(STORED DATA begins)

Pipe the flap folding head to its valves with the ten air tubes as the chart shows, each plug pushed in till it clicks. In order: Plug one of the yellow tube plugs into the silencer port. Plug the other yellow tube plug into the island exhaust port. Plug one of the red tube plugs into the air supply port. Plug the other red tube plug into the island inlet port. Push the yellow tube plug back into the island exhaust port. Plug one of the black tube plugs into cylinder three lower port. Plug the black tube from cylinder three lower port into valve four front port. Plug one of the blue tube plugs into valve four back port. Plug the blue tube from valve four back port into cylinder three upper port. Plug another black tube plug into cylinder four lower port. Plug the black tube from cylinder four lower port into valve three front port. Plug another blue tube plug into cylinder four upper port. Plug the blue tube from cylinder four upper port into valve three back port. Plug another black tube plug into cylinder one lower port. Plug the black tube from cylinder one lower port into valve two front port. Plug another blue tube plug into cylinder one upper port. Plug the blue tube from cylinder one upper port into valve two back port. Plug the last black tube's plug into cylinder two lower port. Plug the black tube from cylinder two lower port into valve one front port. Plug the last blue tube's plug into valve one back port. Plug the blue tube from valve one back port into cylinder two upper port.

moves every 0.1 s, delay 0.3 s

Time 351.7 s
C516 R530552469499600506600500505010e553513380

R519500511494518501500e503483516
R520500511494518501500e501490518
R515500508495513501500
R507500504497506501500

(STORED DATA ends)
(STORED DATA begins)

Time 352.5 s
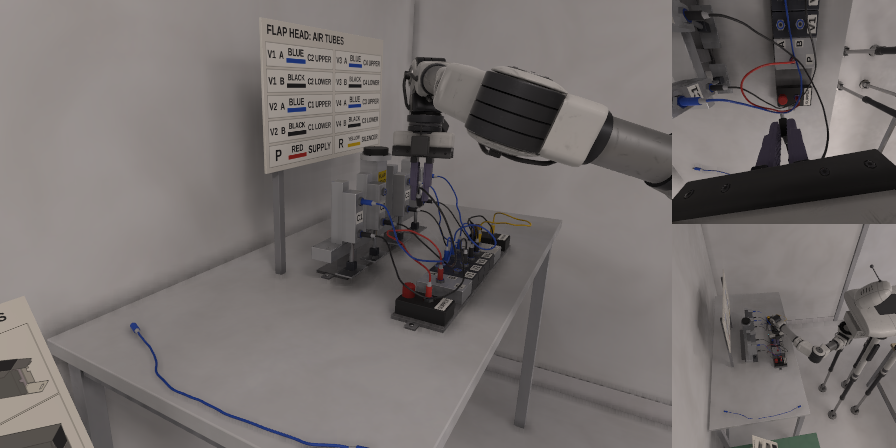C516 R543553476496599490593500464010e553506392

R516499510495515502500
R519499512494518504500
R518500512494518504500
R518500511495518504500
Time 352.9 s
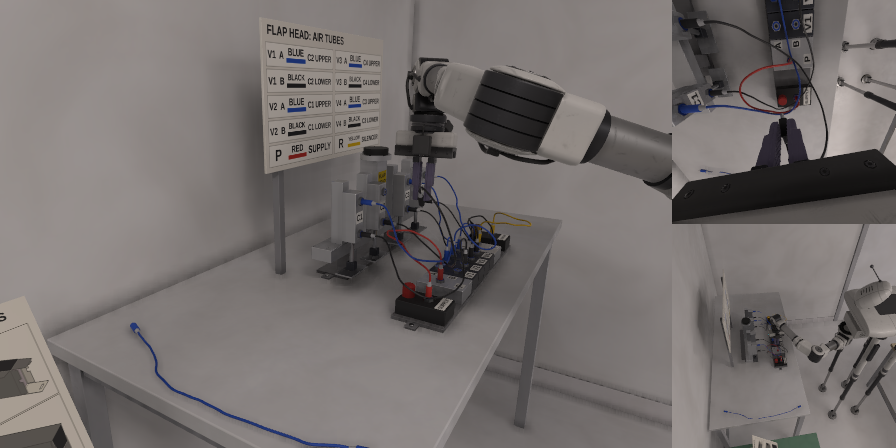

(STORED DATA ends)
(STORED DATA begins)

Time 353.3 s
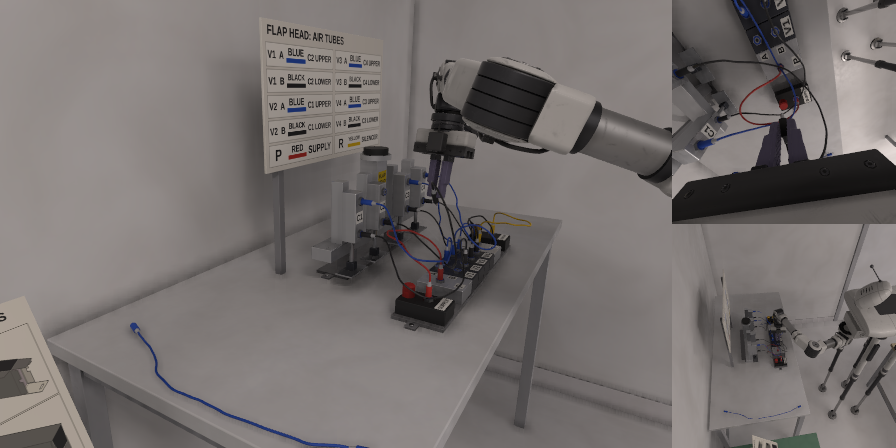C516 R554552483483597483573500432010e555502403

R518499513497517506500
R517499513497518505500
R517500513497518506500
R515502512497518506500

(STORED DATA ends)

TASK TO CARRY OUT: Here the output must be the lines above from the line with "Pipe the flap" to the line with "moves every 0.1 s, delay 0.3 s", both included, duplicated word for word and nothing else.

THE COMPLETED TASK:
Pipe the flap folding head to its valves with the ten air tubes as the chart shows, each plug pushed in till it clicks. In order: Plug one of the yellow tube plugs into the silencer port. Plug the other yellow tube plug into the island exhaust port. Plug one of the red tube plugs into the air supply port. Plug the other red tube plug into the island inlet port. Push the yellow tube plug back into the island exhaust port. Plug one of the black tube plugs into cylinder three lower port. Plug the black tube from cylinder three lower port into valve four front port. Plug one of the blue tube plugs into valve four back port. Plug the blue tube from valve four back port into cylinder three upper port. Plug another black tube plug into cylinder four lower port. Plug the black tube from cylinder four lower port into valve three front port. Plug another blue tube plug into cylinder four upper port. Plug the blue tube from cylinder four upper port into valve three back port. Plug another black tube plug into cylinder one lower port. Plug the black tube from cylinder one lower port into valve two front port. Plug another blue tube plug into cylinder one upper port. Plug the blue tube from cylinder one upper port into valve two back port. Plug the last black tube's plug into cylinder two lower port. Plug the black tube from cylinder two lower port into valve one front port. Plug the last blue tube's plug into valve one back port. Plug the blue tube from valve one back port into cylinder two upper port.

moves every 0.1 s, delay 0.3 s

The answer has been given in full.